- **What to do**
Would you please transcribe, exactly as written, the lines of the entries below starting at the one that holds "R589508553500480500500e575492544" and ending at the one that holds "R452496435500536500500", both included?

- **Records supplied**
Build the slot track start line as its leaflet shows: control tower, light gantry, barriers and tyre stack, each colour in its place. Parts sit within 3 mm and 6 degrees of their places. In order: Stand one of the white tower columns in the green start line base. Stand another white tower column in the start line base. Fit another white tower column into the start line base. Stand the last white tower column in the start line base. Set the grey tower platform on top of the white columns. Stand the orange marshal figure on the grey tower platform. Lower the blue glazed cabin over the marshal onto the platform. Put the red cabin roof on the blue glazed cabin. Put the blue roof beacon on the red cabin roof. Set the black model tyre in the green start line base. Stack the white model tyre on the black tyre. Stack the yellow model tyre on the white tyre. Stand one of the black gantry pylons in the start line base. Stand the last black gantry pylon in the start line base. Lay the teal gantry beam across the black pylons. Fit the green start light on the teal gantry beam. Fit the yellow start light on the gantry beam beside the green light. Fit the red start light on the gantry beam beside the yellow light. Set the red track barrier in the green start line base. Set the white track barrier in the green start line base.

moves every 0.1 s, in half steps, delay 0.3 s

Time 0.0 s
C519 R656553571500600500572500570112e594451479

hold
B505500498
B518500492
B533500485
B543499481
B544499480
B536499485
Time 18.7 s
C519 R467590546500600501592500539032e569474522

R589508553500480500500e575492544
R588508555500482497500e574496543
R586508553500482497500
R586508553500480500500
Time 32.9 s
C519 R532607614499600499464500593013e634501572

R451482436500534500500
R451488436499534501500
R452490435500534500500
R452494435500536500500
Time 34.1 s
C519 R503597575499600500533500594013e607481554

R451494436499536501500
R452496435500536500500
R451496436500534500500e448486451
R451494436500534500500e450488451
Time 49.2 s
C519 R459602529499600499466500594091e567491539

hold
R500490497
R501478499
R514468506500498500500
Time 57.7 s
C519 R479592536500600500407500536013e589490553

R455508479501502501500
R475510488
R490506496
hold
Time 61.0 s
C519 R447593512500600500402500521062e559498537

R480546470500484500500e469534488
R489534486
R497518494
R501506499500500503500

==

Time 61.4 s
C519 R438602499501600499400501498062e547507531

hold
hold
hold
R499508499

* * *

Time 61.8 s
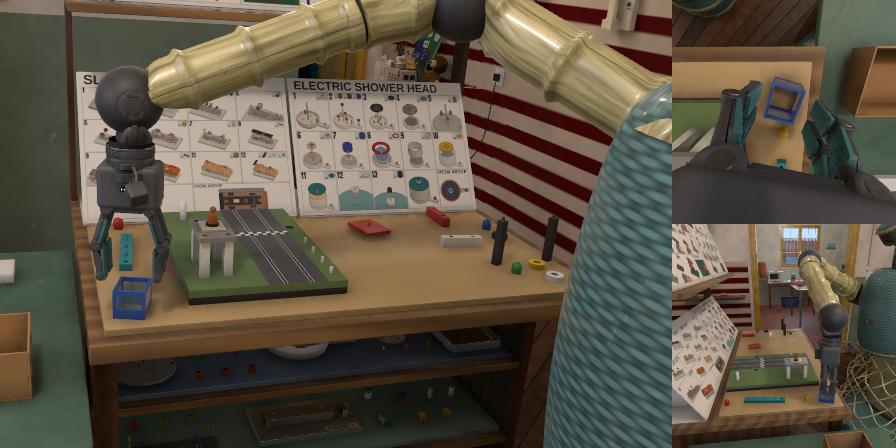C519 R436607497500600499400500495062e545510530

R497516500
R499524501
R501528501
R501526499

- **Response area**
R589508553500480500500e575492544
R588508555500482497500e574496543
R586508553500482497500
R586508553500480500500
Time 32.9 s
C519 R532607614499600499464500593013e634501572

R451482436500534500500
R451488436499534501500
R452490435500534500500
R452494435500536500500
Time 34.1 s
C519 R503597575499600500533500594013e607481554

R451494436499536501500
R452496435500536500500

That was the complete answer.